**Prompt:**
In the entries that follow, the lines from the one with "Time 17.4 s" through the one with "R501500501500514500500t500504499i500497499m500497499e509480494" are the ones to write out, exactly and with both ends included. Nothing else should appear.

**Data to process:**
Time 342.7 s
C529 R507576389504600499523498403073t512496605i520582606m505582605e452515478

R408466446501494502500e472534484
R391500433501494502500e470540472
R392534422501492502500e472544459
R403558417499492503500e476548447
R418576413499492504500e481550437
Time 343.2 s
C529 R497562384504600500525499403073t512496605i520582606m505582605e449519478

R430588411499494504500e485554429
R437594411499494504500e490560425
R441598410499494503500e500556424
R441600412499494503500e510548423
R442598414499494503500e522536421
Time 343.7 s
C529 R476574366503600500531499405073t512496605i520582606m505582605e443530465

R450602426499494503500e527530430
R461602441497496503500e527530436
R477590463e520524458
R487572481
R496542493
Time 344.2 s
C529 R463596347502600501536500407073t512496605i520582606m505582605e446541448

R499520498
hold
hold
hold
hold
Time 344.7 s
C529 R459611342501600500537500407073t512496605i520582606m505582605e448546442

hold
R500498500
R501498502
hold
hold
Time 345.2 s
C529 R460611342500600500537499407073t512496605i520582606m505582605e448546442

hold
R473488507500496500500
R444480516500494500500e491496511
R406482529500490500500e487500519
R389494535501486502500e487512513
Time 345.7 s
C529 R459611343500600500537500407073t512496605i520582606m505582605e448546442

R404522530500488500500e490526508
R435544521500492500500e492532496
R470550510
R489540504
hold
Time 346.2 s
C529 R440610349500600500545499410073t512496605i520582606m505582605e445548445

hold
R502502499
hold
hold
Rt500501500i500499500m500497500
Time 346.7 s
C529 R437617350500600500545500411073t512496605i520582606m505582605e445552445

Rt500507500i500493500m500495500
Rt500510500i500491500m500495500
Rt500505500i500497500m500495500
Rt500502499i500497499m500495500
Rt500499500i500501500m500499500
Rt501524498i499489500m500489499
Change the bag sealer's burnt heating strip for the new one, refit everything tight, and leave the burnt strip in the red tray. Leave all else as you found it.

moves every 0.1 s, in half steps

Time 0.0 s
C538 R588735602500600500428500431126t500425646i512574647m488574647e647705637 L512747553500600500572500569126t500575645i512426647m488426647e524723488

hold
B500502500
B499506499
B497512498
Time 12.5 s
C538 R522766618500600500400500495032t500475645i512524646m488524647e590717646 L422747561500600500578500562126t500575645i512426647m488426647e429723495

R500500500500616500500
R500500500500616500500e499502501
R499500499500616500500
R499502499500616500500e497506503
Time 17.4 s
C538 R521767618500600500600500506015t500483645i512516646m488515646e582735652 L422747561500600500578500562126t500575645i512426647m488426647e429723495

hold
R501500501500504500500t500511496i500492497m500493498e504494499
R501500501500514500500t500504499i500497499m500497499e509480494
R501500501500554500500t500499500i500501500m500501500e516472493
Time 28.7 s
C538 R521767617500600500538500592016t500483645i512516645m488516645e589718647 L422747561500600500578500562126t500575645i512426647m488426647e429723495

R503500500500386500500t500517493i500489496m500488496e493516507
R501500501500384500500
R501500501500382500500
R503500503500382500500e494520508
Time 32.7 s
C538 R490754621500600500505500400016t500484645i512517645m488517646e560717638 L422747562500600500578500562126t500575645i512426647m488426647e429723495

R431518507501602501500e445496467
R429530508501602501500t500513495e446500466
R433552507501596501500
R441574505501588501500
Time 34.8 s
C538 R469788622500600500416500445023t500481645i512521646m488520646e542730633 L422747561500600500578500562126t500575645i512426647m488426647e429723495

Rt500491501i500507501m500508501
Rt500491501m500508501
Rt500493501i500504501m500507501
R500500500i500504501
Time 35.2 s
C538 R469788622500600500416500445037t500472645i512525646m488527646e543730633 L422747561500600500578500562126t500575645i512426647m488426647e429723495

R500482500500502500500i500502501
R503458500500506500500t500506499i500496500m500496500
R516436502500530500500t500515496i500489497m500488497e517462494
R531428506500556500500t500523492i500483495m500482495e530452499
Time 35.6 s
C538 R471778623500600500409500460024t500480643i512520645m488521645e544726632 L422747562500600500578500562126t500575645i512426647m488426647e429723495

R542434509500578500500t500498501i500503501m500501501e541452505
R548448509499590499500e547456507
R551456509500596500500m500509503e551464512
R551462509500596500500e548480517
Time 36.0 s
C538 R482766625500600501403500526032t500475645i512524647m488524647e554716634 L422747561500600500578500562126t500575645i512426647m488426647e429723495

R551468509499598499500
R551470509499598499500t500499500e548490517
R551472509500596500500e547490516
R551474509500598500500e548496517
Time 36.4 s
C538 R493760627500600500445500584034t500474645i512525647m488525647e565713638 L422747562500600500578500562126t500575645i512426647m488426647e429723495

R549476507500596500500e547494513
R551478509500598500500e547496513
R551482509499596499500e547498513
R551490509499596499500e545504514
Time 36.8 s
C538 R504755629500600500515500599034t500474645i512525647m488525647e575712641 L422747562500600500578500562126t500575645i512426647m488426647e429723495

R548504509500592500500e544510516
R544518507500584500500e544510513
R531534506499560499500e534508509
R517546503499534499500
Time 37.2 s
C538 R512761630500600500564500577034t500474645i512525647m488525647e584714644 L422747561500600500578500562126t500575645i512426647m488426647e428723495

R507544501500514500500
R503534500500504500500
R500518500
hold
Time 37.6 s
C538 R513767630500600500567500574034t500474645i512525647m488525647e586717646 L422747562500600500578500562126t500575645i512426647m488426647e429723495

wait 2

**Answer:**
Time 17.4 s
C538 R521767618500600500600500506015t500483645i512516646m488515646e582735652 L422747561500600500578500562126t500575645i512426647m488426647e429723495

hold
R501500501500504500500t500511496i500492497m500493498e504494499
R501500501500514500500t500504499i500497499m500497499e509480494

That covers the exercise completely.